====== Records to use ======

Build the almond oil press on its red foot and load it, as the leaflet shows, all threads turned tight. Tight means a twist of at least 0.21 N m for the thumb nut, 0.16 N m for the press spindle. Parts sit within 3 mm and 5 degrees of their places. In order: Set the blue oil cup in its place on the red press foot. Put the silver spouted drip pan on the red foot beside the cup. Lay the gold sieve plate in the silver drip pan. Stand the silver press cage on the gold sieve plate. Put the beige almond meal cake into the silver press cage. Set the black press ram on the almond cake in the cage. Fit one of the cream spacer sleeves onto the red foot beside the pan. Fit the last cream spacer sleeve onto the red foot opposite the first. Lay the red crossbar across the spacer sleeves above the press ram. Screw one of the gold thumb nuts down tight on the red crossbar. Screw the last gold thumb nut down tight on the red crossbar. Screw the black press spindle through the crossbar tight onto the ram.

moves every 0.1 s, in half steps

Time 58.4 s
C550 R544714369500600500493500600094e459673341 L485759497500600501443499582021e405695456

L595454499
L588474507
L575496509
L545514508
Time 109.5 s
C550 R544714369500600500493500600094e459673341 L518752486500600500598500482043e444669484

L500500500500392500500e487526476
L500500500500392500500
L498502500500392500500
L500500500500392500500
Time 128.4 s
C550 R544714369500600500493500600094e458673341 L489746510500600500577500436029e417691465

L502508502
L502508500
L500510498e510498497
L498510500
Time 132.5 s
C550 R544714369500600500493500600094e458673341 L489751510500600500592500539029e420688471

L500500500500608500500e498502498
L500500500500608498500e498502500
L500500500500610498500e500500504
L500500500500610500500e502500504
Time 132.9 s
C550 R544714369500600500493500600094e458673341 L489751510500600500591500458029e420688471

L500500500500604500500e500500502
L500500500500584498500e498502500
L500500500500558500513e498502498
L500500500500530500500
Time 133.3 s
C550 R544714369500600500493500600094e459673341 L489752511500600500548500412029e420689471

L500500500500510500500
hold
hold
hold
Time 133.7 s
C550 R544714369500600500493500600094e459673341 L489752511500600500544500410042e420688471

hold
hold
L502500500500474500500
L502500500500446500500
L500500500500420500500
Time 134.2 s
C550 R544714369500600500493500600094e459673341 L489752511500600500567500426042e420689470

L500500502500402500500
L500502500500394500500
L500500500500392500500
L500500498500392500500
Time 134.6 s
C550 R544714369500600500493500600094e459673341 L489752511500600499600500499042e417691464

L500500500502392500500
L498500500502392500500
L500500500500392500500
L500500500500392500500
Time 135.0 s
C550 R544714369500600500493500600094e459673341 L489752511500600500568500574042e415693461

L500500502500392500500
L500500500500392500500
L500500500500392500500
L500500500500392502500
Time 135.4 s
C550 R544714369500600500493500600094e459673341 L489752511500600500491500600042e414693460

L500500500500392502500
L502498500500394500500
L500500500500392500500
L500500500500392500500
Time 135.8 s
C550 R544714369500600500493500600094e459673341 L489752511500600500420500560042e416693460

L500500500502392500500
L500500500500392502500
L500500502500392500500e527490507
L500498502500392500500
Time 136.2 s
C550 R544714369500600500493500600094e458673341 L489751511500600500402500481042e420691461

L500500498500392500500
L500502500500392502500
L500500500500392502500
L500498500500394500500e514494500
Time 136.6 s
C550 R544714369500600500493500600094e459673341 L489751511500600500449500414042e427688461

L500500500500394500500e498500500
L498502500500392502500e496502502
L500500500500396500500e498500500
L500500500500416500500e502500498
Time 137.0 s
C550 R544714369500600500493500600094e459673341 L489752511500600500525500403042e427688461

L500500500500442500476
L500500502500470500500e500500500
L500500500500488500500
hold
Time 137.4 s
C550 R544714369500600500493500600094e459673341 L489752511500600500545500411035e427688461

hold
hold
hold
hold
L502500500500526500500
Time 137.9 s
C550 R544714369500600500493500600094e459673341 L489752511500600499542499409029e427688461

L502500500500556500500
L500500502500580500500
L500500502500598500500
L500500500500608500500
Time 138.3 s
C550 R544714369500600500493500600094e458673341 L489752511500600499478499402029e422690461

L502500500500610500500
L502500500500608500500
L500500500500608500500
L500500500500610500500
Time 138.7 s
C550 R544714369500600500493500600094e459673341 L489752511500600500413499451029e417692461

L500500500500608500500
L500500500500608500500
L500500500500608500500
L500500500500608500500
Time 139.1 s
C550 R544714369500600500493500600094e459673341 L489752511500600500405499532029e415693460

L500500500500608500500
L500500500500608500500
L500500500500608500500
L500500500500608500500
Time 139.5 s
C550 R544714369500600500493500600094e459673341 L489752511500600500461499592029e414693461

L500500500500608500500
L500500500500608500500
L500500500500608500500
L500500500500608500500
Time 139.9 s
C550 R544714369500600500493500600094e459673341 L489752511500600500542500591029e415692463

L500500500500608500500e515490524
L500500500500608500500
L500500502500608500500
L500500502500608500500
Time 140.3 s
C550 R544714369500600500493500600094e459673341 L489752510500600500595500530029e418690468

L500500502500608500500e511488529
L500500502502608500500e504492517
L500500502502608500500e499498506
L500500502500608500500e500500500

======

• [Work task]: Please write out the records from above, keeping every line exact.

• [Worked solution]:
Build the almond oil press on its red foot and load it, as the leaflet shows, all threads turned tight. Tight means a twist of at least 0.21 N m for the thumb nut, 0.16 N m for the press spindle. Parts sit within 3 mm and 5 degrees of their places. In order: Set the blue oil cup in its place on the red press foot. Put the silver spouted drip pan on the red foot beside the cup. Lay the gold sieve plate in the silver drip pan. Stand the silver press cage on the gold sieve plate. Put the beige almond meal cake into the silver press cage. Set the black press ram on the almond cake in the cage. Fit one of the cream spacer sleeves onto the red foot beside the pan. Fit the last cream spacer sleeve onto the red foot opposite the first. Lay the red crossbar across the spacer sleeves above the press ram. Screw one of the gold thumb nuts down tight on the red crossbar. Screw the last gold thumb nut down tight on the red crossbar. Screw the black press spindle through the crossbar tight onto the ram.

moves every 0.1 s, in half steps

Time 58.4 s
C550 R544714369500600500493500600094e459673341 L485759497500600501443499582021e405695456

L595454499
L588474507
L575496509
L545514508
Time 109.5 s
C550 R544714369500600500493500600094e459673341 L518752486500600500598500482043e444669484

L500500500500392500500e487526476
L500500500500392500500
L498502500500392500500
L500500500500392500500
Time 128.4 s
C550 R544714369500600500493500600094e458673341 L489746510500600500577500436029e417691465

L502508502
L502508500
L500510498e510498497
L498510500
Time 132.5 s
C550 R544714369500600500493500600094e458673341 L489751510500600500592500539029e420688471

L500500500500608500500e498502498
L500500500500608498500e498502500
L500500500500610498500e500500504
L500500500500610500500e502500504
Time 132.9 s
C550 R544714369500600500493500600094e458673341 L489751510500600500591500458029e420688471

L500500500500604500500e500500502
L500500500500584498500e498502500
L500500500500558500513e498502498
L500500500500530500500
Time 133.3 s
C550 R544714369500600500493500600094e459673341 L489752511500600500548500412029e420689471

L500500500500510500500
hold
hold
hold
Time 133.7 s
C550 R544714369500600500493500600094e459673341 L489752511500600500544500410042e420688471

hold
hold
L502500500500474500500
L502500500500446500500
L500500500500420500500
Time 134.2 s
C550 R544714369500600500493500600094e459673341 L489752511500600500567500426042e420689470

L500500502500402500500
L500502500500394500500
L500500500500392500500
L500500498500392500500
Time 134.6 s
C550 R544714369500600500493500600094e459673341 L489752511500600499600500499042e417691464

L500500500502392500500
L498500500502392500500
L500500500500392500500
L500500500500392500500
Time 135.0 s
C550 R544714369500600500493500600094e459673341 L489752511500600500568500574042e415693461

L500500502500392500500
L500500500500392500500
L500500500500392500500
L500500500500392502500
Time 135.4 s
C550 R544714369500600500493500600094e459673341 L489752511500600500491500600042e414693460

L500500500500392502500
L502498500500394500500
L500500500500392500500
L500500500500392500500
Time 135.8 s
C550 R544714369500600500493500600094e459673341 L489752511500600500420500560042e416693460

L500500500502392500500
L500500500500392502500
L500500502500392500500e527490507
L500498502500392500500
Time 136.2 s
C550 R544714369500600500493500600094e458673341 L489751511500600500402500481042e420691461

L500500498500392500500
L500502500500392502500
L500500500500392502500
L500498500500394500500e514494500
Time 136.6 s
C550 R544714369500600500493500600094e459673341 L489751511500600500449500414042e427688461

L500500500500394500500e498500500
L498502500500392502500e496502502
L500500500500396500500e498500500
L500500500500416500500e502500498
Time 137.0 s
C550 R544714369500600500493500600094e459673341 L489752511500600500525500403042e427688461

L500500500500442500476
L500500502500470500500e500500500
L500500500500488500500
hold
Time 137.4 s
C550 R544714369500600500493500600094e459673341 L489752511500600500545500411035e427688461

hold
hold
hold
hold
L502500500500526500500
Time 137.9 s
C550 R544714369500600500493500600094e459673341 L489752511500600499542499409029e427688461

L502500500500556500500
L500500502500580500500
L500500502500598500500
L500500500500608500500
Time 138.3 s
C550 R544714369500600500493500600094e458673341 L489752511500600499478499402029e422690461

L502500500500610500500
L502500500500608500500
L500500500500608500500
L500500500500610500500
Time 138.7 s
C550 R544714369500600500493500600094e459673341 L489752511500600500413499451029e417692461

L500500500500608500500
L500500500500608500500
L500500500500608500500
L500500500500608500500
Time 139.1 s
C550 R544714369500600500493500600094e459673341 L489752511500600500405499532029e415693460

L500500500500608500500
L500500500500608500500
L500500500500608500500
L500500500500608500500
Time 139.5 s
C550 R544714369500600500493500600094e459673341 L489752511500600500461499592029e414693461

L500500500500608500500
L500500500500608500500
L500500500500608500500
L500500500500608500500
Time 139.9 s
C550 R544714369500600500493500600094e459673341 L489752511500600500542500591029e415692463

L500500500500608500500e515490524
L500500500500608500500
L500500502500608500500
L500500502500608500500
Time 140.3 s
C550 R544714369500600500493500600094e459673341 L489752510500600500595500530029e418690468

L500500502500608500500e511488529
L500500502502608500500e504492517
L500500502502608500500e499498506
L500500502500608500500e500500500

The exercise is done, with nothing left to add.